10.2 Document Intelligence and Compliance Review Lab

Key Takeaways

  • Document intelligence projects should separate capture, extraction, classification, summarization, human review, retention, and audit evidence.
  • Amazon Textract, Amazon Comprehend, Amazon Bedrock, Amazon A2I, S3, KMS, Macie, CloudTrail, and Audit Manager can each play a different role in a compliant workflow.
  • Generated summaries should assist reviewers, not replace accountable compliance or legal decisions in high-impact document workflows.
  • Failure modes include poor scan quality, wrong document type classification, missing tables, leaked PII, unsupported conclusions, and unclear reviewer authority.
  • A strong lab requires a decision log, exception queue, sample evidence package, and review prompts for privacy, accuracy, and operational ownership.
Last updated: May 2026

Lab scenario: contract and policy review intake

A financial services operations team receives vendor contracts, policy attestations, insurance certificates, and audit questionnaires. Reviewers manually open PDFs, copy fields into a case system, flag missing clauses, and write a short compliance summary. The team wants AI assistance to extract fields, identify document type, summarize key obligations, and route exceptions. The chief compliance officer says the AI may assist reviewers, but it may not make final legal or compliance decisions.

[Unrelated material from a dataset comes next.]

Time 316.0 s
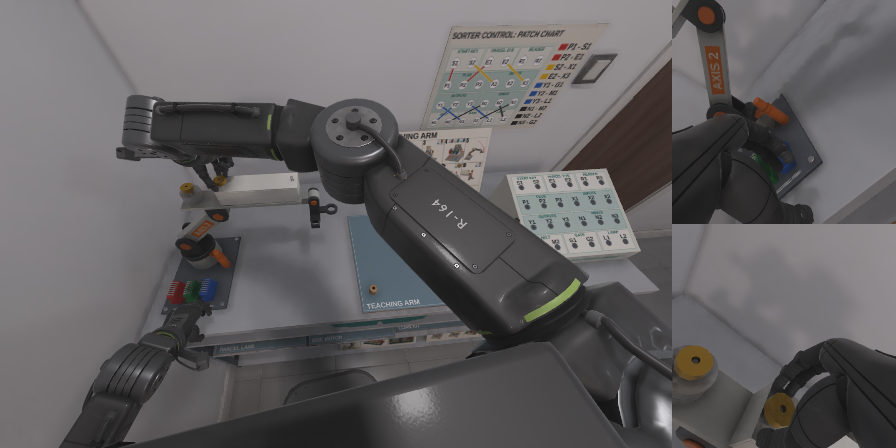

Start by splitting the workflow into stages. Document upload and storage are not the same as text extraction. Extraction is not the same as legal interpretation. Summarization is not the same as approval. A practitioner should map each stage to the service that fits the job and the risk control that keeps the workflow auditable. This prevents the common mistake of asking one foundation model to read everything, decide everything, and store everything with no review trail.

Workflow stageAWS fitPractitioner control question
Secure intakeAmazon S3 with KMS encryption and strict IAMWho can upload, read, tag, delete, and restore documents?
Sensitive data discoveryAmazon Macie for S3 data discoveryAre PII and sensitive buckets known before documents enter AI workflows?
OCR and formsAmazon TextractAre forms, tables, signatures, and low-quality scans tested separately?
Classification and entitiesAmazon Comprehend or Bedrock classification promptsIs the document type and field extraction accurate enough for routing?
Summary and clause reviewAmazon Bedrock with a controlled prompt and citations to extracted textDoes the model state uncertainty and avoid unsupported legal conclusions?
Human reviewAmazon A2I or an internal review queueWhich exceptions require a person and what evidence do they see?
Audit evidenceCloudTrail, CloudWatch, AWS Config, Audit Manager, and ticket historyCan the organization prove who accessed and approved each document?

The pilot should use non-sensitive sample documents or approved redacted copies. Store them in a dedicated S3 bucket with default encryption using AWS KMS, bucket policies that deny public access, and least-privilege IAM roles. Enable object versioning if the retention plan requires it. Use tags such as document type, business unit, review status, data classification, and retention category. If Macie flags unexpected sensitive data in a location that should hold redacted samples only, stop and fix the intake process before expanding the lab.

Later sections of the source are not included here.